[tor-commits] [torspec/master] Appendix to rend-spec.txt about how to generate revision counters
nickm at torproject.org
nickm at torproject.org
Fri Feb 15 12:02:16 UTC 2019
Author: Nick Mathewson <nickm at torproject.org>
Date: Thu May 10 18:20:09 2018 -0400
Appendix to rend-spec.txt about how to generate revision counters
rend-spec-v3.txt | 78 ++++++++++++++++++++++++++++++++++++++++++++++++++++++++
1 file changed, 78 insertions(+)
diff --git a/rend-spec-v3.txt b/rend-spec-v3.txt
index 728f38f..8b3996b 100644
@@ -2396,3 +2396,81 @@ Appendix E. Managing authorized client data [CLIENT-AUTH-MGMT]
[XXX what happens when people use both the control port interface and the
+Appendix F. Two methods for managing revision counters.
+ Implementations MAY generate revision counters in any way they please,
+ so long as they are monotonically increasing over the lifetime of each
+ blinded public key. But to avoid fingerprinting, implementors SHOULD
+ choose a strategy also used by other Tor implementations. Here we
+ describe two, and additionally list some strategies that implementors
+ should NOT use.
+ F.1. Increment-on-generation
+ This is the simplest strategy, and the one used by Tor through at
+ least version 0.3.4.0-alpha.
+ Whenever using a new blinded key, the service records the
+ highest revision counter it has used with that key. When generating
+ a descriptor, the service uses the smallest non-negative number
+ higher than any number it has already used.

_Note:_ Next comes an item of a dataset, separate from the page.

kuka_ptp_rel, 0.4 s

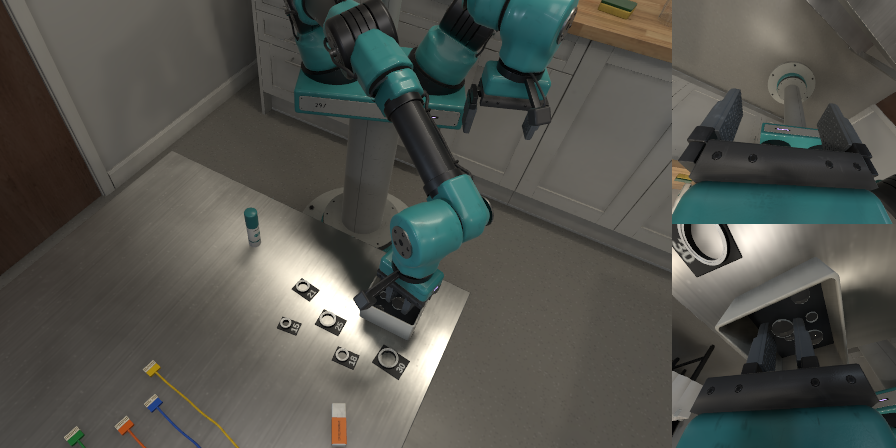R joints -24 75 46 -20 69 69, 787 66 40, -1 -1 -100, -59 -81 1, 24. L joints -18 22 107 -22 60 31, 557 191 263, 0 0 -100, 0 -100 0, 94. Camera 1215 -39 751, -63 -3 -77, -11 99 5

+ In other words, the revision counters under this system start fresh
+ with each blinded key as 0, 1, 2, 3, and so on.
+ F.2. Encrypted time in period
+ This scheme is what we recommend for situations when multiple
+ service instances need to coordinate their revision counters,
+ without an actual coordination mechanism.
+ Let T be the number of seconds that have elapsed since the descriptor
+ became valid, plus 1. (T must be at least 1.) Implementations can use the
+ number of seconds since the start time of the shared random protocol run
+ that corresponds to this descriptor.
+ Let S be a secret that all the service providers share. For
+ example, it could be the private signing key corresponding to the
+ current blinded key.
+ Let K be an AES-256 key, generated as
+ K = H("rev-counter-generation" | S)
+ Use K, and AES in counter mode with IV=0, to generate a stream of T
+ * 2 bytes. Consider these bytes as a sequence of T 16-bit
+ little-endian words. Add these words.
+ Let the sum of these words be the revision counter.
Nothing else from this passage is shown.